Dispersa como era y activa en muchos frentes, Rebecca West emprendió proyectos que nunca pudo terminar. La trilogía de los Aubrey podría haber sido un cuarteto y ha quedado en una obra “inacabada” que sus seguidores hubieran seguido leyendo de existir nuevas entregas. La tercera de las novelas, “La prima Rosamund”, no es tan buena como “The Fountain Overflows”, la primera de la saga, ni siquiera está tan pulida como la segunda, “La noche interrumpida”. Todas ellas, sin embargo, en su conjunto, encarnan el inolvidable fresco de una familia artística al borde de la ruina financiera a principios del siglo XX, escrito con la prosa deslumbrante de una de las mejores autoras de la pasada centuria. Activista del feminismo, novelista, reportera, crítico literario, bioetnógrafa, autodidacta jurídica y escritora política, West (1892-1983) fue un verdadero fenómeno social y de las letras. H. G. Wells, con el que mantuvo una larga relación y compartió un hijo, entabló amistad con ella después de haberla descrito como una “solterona entre novelistas”. George Bernard Shaw dijo que manejaba la pluma con la brillantez que él jamás había tenido y de manera mucho más salvaje. Parte de esa brillantez se encontraba en el ingenio que destilaba. Prueba de ello es su teoría de la atracción comunista sobre los intelectuales de la época.

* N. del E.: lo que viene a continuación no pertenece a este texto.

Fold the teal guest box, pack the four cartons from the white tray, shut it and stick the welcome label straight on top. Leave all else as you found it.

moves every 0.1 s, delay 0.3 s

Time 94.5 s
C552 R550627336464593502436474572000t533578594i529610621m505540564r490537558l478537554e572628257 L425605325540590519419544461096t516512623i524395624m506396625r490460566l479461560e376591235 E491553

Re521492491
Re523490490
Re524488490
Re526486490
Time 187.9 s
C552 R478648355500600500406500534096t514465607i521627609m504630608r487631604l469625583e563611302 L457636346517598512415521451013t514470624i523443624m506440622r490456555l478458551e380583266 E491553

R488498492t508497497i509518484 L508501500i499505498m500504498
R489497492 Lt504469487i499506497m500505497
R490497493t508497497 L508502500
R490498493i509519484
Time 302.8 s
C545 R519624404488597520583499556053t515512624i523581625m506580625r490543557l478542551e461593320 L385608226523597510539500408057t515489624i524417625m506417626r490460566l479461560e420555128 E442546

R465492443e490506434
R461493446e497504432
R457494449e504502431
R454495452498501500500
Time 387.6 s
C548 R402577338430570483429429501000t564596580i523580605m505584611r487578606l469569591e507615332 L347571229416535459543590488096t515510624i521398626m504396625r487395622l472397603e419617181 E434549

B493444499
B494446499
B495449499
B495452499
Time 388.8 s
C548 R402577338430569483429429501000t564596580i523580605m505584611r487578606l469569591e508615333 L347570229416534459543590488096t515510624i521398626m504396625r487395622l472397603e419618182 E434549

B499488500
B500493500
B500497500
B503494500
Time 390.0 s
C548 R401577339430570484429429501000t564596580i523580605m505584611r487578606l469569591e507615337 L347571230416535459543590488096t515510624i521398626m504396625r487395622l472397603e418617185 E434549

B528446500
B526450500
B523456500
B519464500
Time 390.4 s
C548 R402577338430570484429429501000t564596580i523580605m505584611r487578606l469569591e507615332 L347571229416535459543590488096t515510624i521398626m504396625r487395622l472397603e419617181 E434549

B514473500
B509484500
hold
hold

Según West, imantaba a tres grupos fuera del bloque soviético: una minoría de científicos que veían la política como una mera suma de problemas técnicos por resolver; los devastados emocionalmente para quienes era un medio de reordenación mental, y un segmento desclasado de la clase media que veía el comunismo como un medio de progreso material y de estatus personal.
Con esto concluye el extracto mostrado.